Evangelicals & Global Christianities Chair: Anna Strhan
(Darwin Suite 3)


Kit Kirkland, University of St Andrews

For the past forty years America’s evangelical Christians have been tied to Republican party. Appealing to conservative Christian values through what Domke and Coe labeled the ‘God Strategy’ the Republicans successfully mobilized the voting resources of this ‘base’ to push Bush to consecutive victories in 2000 and 2004.1 In the run up to 2016, the power of this hybrid relationship or as Laderman terms ‘Republicanity’ is once again in evidence as Republican nominees attempt to court evangelical Christians who make up to a third of the American electorate with a countercultural Christian platform.2

This appeal nonetheless is based on baby-boomer relations, premised on a shared vision of America. As ‘Generation Y’ or the ‘Millennials’ take the tiller of America’s future, there is evidence that this once foregone relationship may be passing; as a selective, skeptical form of religiosity in politics takes hold amongst the younger generation. Based on qualitative evidence gathered from five Christian colleges in America’s North East and Mid-West in 2013, this paper suggests millennial Christians are seeking greater autonomy from the political tribalism that characterized their parents faith engagement. Though the life issues of abortion and homosexual marriage have been inherited, their concerns remain just that, there is little to suggest they want to exercise their faith publically through the narrow agenda propagated by the Republican machine. Backing Hout and Fischer’s findings that millennial Christians are seeking greater autonomy from party politics with freedom from labels, the paper suggests millennial Christians share the political disenfranchisement of their secular peers. 3

Along with the waning tribalism this generational succession presents, the paper also examines the retrenchment amongst American evangelical millennials towards domestic matters over international affairs, probing what this international void may hold for America’s foreign relations, and the nature of America’s engagement with Israel and the Middle East that defined boomer concerns.
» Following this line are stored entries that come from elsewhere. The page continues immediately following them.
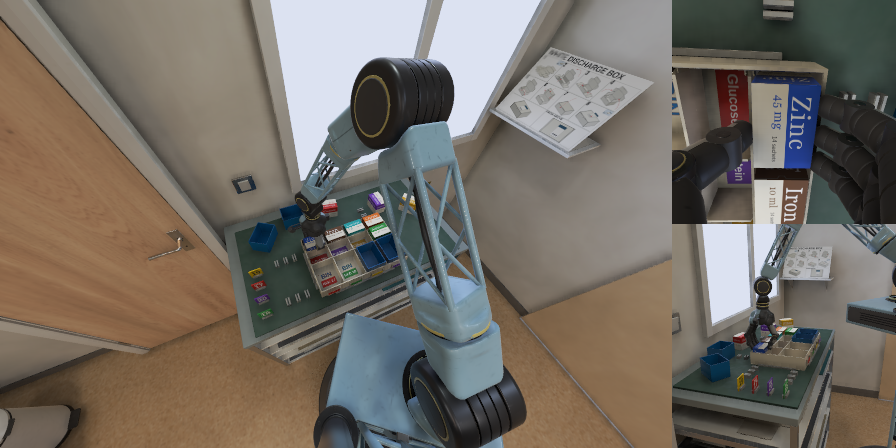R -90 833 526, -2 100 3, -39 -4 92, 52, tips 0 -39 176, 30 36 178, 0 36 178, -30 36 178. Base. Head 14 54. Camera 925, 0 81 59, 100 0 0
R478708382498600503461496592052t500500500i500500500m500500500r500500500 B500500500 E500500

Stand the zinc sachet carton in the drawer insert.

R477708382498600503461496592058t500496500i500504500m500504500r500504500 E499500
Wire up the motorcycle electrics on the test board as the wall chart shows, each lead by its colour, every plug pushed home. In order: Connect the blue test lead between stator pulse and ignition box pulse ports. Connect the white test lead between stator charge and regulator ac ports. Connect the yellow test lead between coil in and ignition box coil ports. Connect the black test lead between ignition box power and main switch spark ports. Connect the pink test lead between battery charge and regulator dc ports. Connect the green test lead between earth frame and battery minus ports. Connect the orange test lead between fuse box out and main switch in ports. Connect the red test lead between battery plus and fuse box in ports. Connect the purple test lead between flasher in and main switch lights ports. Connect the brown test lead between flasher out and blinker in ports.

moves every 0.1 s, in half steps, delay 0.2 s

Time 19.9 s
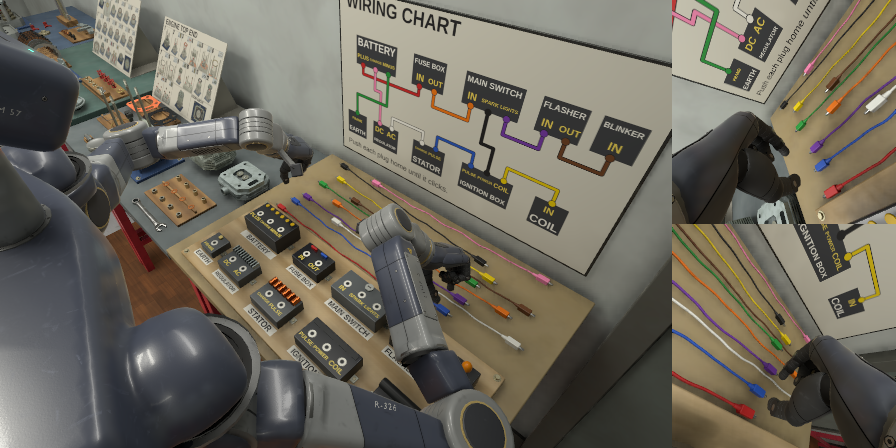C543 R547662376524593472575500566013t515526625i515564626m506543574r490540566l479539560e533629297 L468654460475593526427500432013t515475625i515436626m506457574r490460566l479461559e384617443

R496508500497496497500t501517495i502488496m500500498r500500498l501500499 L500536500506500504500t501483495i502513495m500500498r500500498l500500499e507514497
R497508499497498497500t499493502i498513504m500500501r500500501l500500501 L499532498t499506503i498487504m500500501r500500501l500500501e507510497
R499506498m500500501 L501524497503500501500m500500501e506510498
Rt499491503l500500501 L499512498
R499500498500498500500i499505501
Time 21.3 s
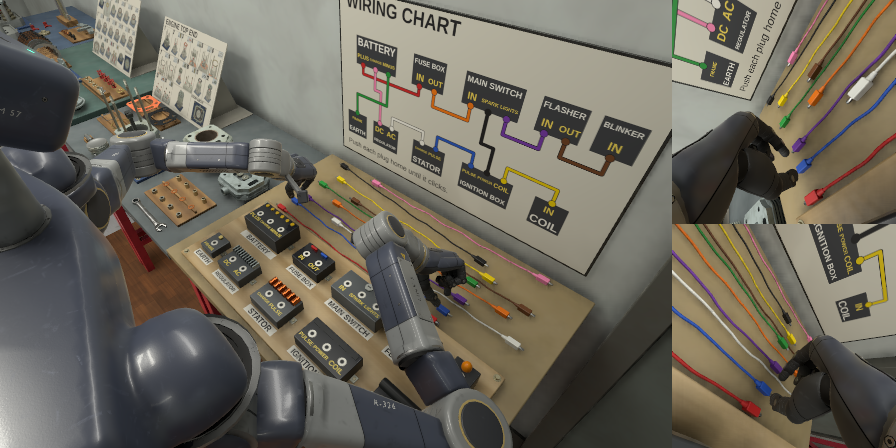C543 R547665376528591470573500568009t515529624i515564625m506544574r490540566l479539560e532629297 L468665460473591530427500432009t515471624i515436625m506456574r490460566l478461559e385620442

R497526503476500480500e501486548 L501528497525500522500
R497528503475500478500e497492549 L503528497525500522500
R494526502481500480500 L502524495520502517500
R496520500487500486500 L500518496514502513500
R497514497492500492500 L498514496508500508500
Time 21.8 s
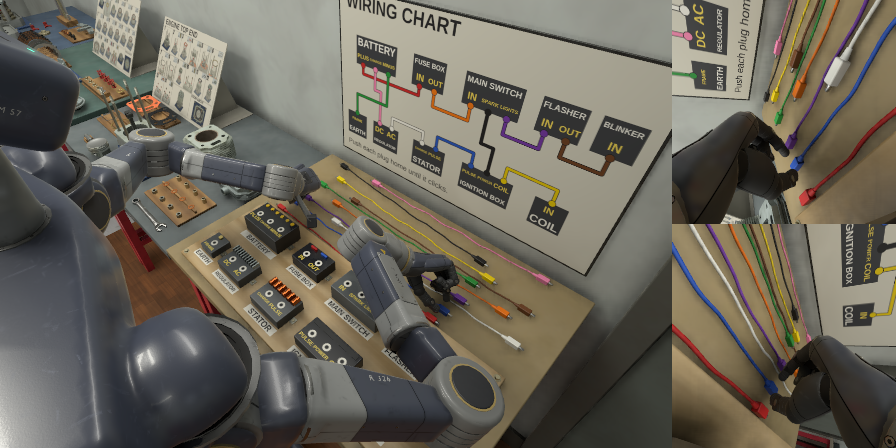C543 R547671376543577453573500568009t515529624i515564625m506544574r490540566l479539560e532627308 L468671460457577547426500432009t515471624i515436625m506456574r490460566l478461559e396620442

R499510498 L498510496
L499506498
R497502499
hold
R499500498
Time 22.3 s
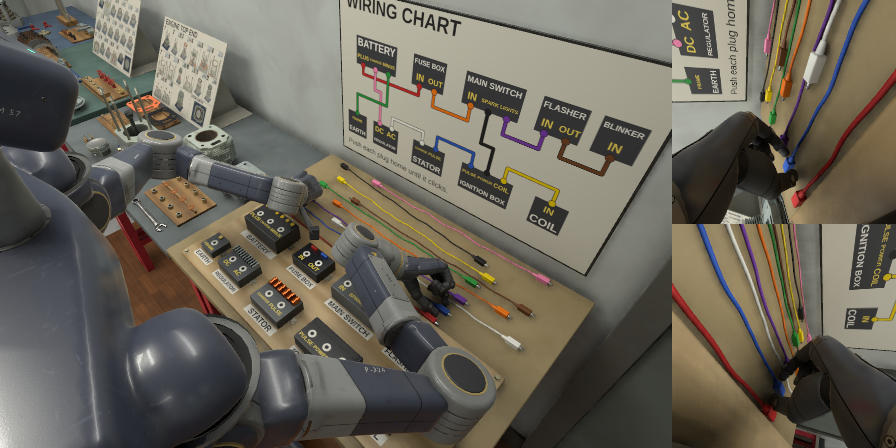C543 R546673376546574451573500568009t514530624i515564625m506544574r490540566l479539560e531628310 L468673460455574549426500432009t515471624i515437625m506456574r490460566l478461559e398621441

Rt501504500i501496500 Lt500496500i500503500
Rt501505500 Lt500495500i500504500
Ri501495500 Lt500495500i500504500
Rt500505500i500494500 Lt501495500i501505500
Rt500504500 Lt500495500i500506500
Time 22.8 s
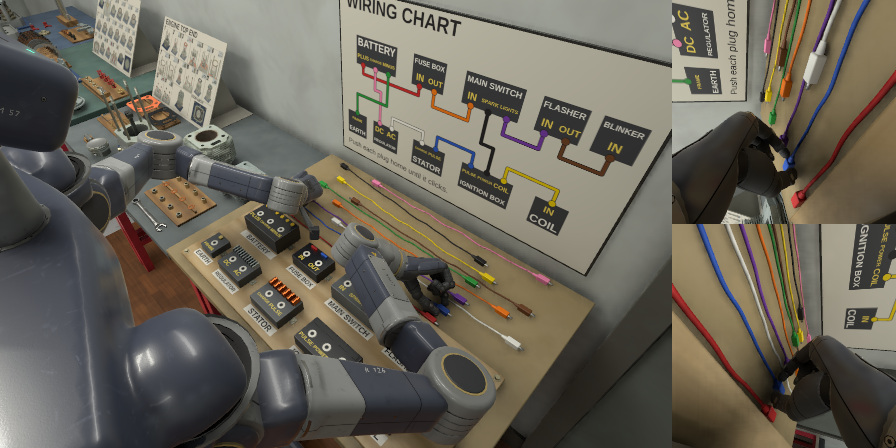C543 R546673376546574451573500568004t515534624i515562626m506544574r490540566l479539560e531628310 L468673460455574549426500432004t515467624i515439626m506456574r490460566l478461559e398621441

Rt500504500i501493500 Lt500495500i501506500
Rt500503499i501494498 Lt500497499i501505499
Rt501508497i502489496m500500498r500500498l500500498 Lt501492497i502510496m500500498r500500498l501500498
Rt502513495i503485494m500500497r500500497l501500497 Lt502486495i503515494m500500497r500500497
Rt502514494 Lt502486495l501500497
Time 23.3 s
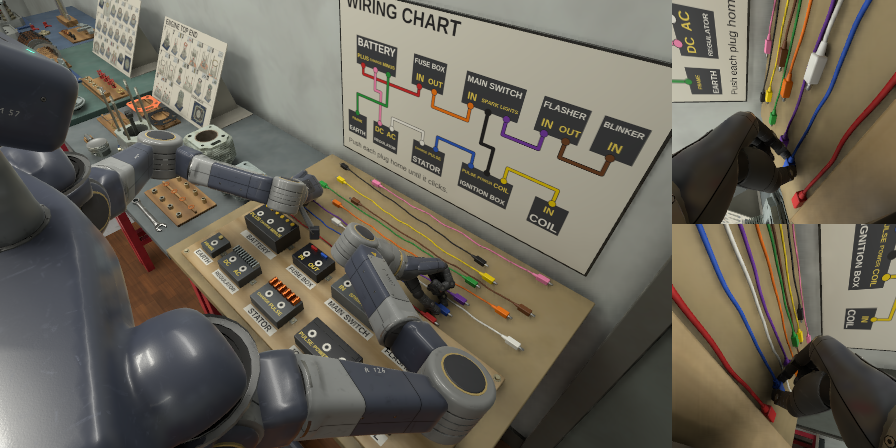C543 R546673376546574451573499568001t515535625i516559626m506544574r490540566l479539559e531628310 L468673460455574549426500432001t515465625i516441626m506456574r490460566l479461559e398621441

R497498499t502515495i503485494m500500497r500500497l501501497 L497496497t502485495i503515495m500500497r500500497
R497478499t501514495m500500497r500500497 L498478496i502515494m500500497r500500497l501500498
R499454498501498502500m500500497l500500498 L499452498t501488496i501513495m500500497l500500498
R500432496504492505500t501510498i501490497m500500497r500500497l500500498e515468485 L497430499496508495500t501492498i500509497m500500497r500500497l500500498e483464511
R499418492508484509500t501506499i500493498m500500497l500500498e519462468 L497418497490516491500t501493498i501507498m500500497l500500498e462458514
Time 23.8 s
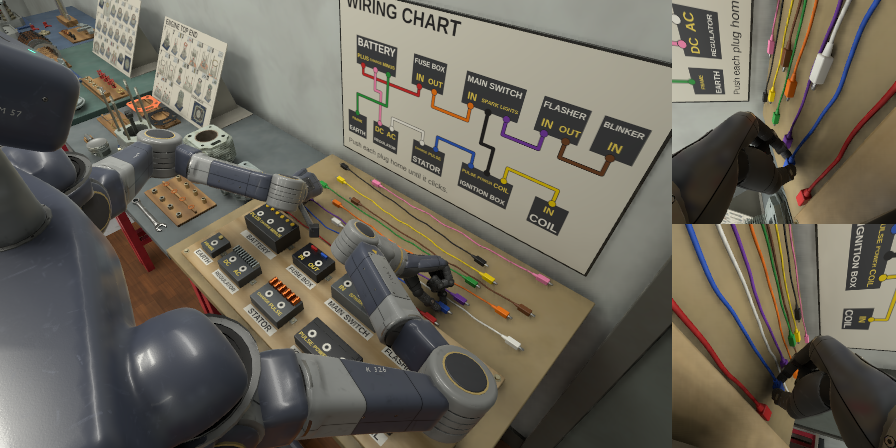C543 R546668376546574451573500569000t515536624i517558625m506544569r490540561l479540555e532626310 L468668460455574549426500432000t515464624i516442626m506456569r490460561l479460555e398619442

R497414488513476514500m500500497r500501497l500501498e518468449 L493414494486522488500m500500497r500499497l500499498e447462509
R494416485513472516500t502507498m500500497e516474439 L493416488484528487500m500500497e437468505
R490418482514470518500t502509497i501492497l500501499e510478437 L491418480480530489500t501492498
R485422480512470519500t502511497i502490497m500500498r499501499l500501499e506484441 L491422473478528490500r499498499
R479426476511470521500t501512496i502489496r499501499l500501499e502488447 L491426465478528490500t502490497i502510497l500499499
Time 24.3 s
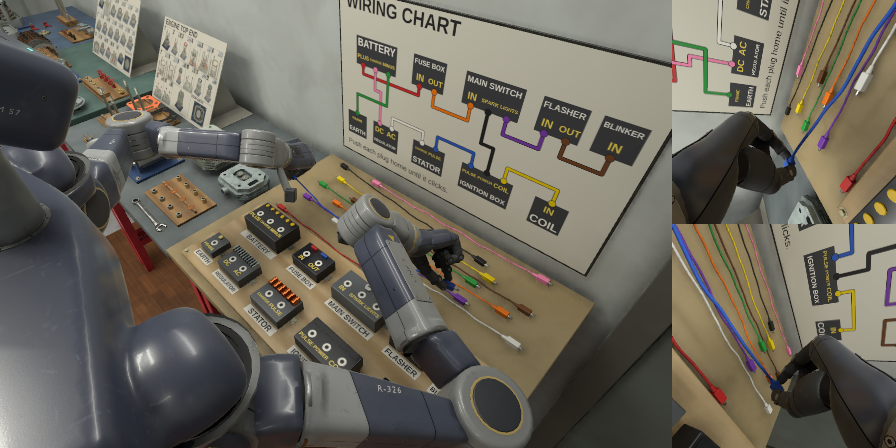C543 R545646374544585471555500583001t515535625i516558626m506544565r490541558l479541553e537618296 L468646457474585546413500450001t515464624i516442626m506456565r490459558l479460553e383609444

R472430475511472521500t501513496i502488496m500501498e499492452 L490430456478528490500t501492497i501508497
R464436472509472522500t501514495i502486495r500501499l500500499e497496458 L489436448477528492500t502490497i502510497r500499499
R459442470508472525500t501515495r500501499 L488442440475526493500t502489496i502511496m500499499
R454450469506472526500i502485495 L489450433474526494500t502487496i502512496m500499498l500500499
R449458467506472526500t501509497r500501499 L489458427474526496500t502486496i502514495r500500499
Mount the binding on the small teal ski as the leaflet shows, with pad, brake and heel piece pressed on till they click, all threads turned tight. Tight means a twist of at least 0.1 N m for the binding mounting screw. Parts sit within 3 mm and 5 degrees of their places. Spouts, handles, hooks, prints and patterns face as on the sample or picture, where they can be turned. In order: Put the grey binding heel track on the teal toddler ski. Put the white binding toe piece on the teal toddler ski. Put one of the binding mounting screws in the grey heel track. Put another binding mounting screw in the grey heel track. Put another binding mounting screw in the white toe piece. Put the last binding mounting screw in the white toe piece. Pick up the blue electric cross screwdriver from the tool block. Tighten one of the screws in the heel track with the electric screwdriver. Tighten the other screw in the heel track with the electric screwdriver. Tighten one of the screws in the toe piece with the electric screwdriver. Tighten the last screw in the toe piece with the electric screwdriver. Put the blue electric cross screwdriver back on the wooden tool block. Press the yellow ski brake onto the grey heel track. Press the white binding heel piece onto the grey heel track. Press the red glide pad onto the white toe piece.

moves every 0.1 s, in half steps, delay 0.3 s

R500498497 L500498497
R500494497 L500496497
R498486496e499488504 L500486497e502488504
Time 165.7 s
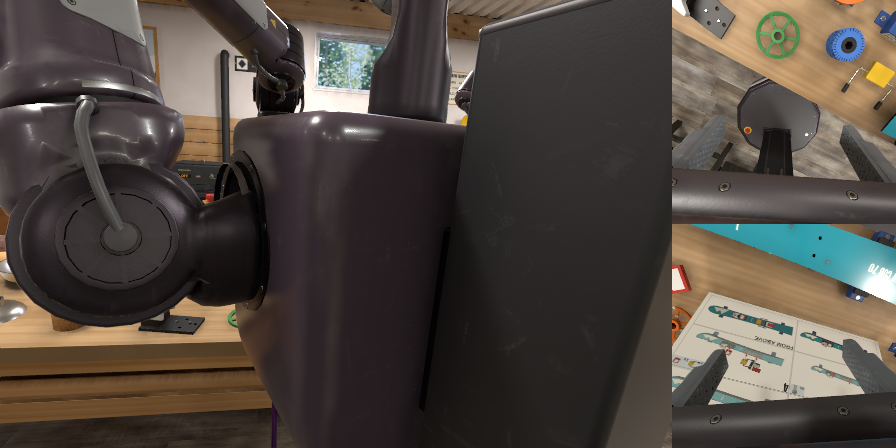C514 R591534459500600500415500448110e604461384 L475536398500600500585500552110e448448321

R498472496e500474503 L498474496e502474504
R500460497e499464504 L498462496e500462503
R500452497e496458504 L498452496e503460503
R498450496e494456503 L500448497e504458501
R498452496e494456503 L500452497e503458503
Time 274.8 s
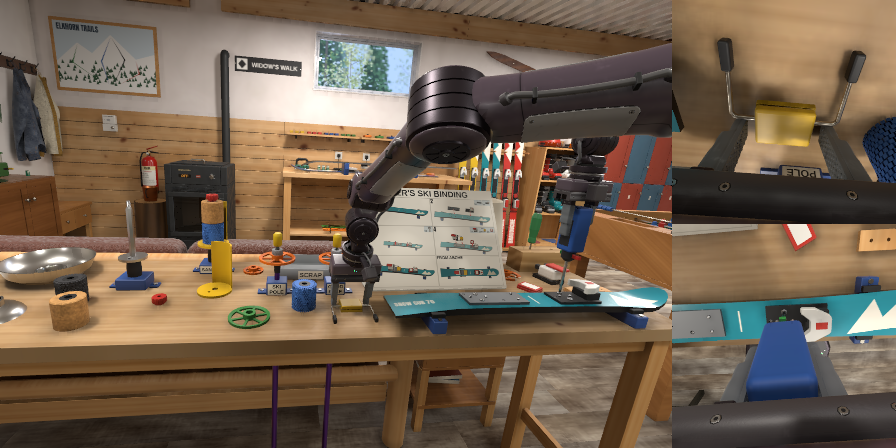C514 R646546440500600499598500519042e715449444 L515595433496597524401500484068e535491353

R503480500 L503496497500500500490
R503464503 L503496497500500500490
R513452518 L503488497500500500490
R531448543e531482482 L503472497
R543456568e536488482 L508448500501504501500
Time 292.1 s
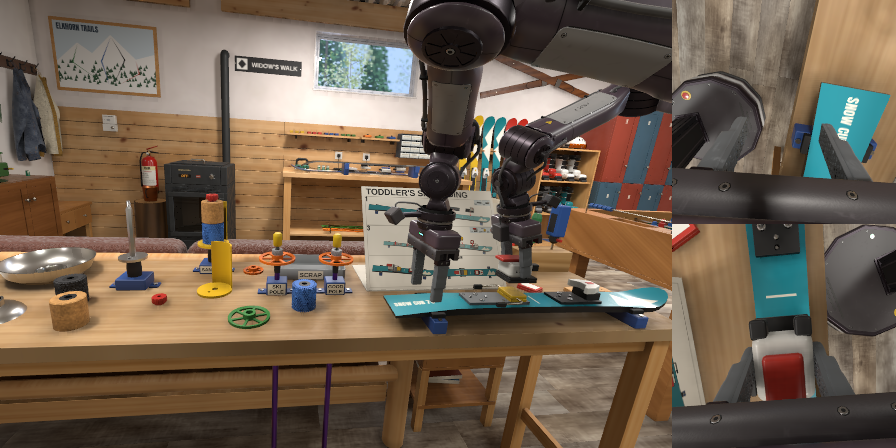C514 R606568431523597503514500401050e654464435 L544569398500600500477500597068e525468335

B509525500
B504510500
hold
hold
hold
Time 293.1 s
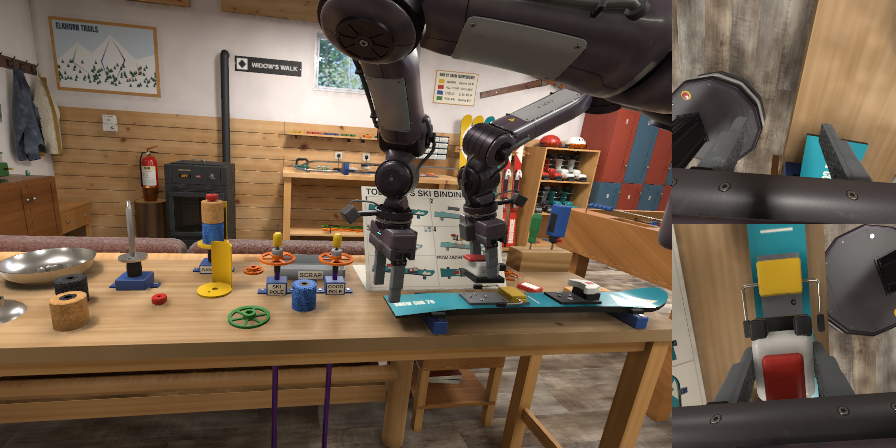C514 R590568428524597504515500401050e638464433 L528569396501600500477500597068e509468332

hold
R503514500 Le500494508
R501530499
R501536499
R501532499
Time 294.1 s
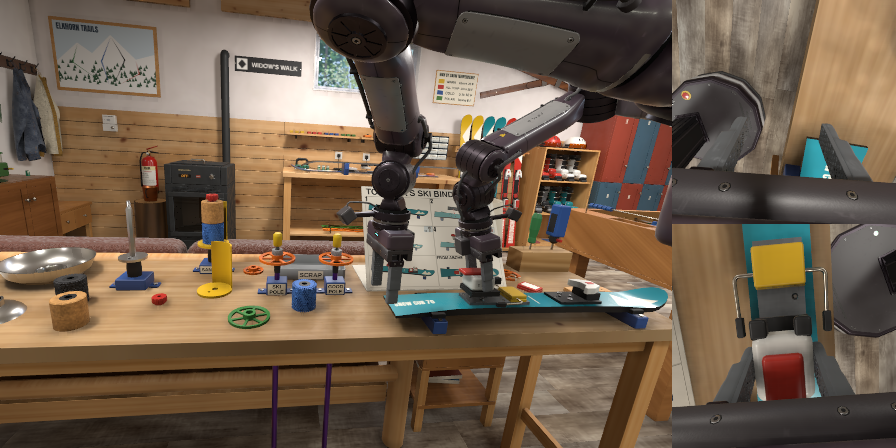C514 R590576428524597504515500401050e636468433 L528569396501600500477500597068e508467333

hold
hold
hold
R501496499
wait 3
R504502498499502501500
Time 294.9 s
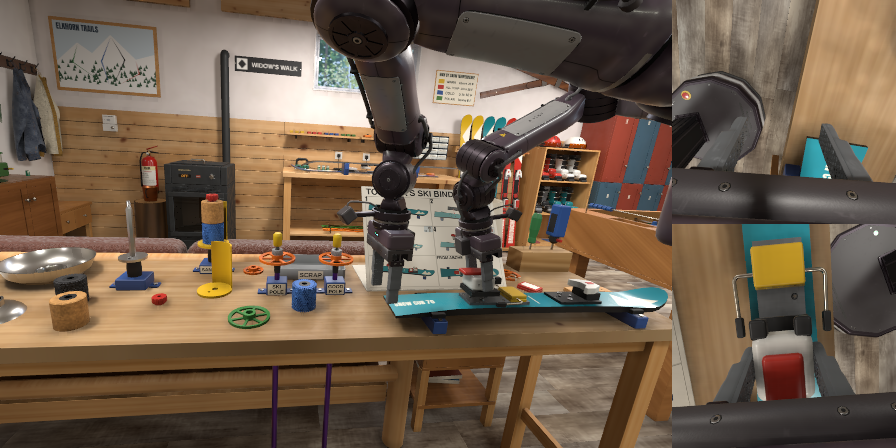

  • The Alpha God: the impact of Old Testament models of God on continuing Christian ethics Alan Le Grys, University of Kent

Christian values and practices are typically said to be the product of a dynamic process of reflection on scripture, tradition and reason; yet a growing number of voices in recent scholarship have begun to challenge the way in which underlying assumptions embedded in both the Bible and tradition reflect archaic notions of patriarchy and hierarchy that continue to exercise a significant influence over Christian ethical thinking. The most obvious example would be the challenge of feminist interpretation from Mary Daly to Elizabeth Schüssler Fiorenza, but other contributions include the critique of atonement theory as ‘divine child abuse’ by Joanne Carlson Brown and Carole Bohn and the study of disturbing images of God in the Hebrew Bible by Eric Siebert. This paper will build on this emerging critique and focus specifically on the issue of sexuality in the Hebrew Bible. It will argue that the perceived incompatibility of sex and the divine owes less to the purity concerns commonly associated with it and more to a classical understanding of God as an ancient oriental tyrant, a jealous God who requires absolute submission and obedience. In the presence of this God, all other males (in particular) are seen as a potential threat to divine power and sovereignty. This model of God as the great dictator is certainly modified in the Christian tradition through the ‘Christological filter’ used to read the Hebrew texts; but even so, the New Testament carries over many of these basic assumptions, allowing the underlying Hebrew understanding of God to continue to influence Christian thinking, often at an unspoken level. The paper will thus conclude that a radically new biblical hermeneutic is required to rebuild Christian ethics – a fundamental rethink around the way the biblical tradition is appropriated in a rapidly changing social environment.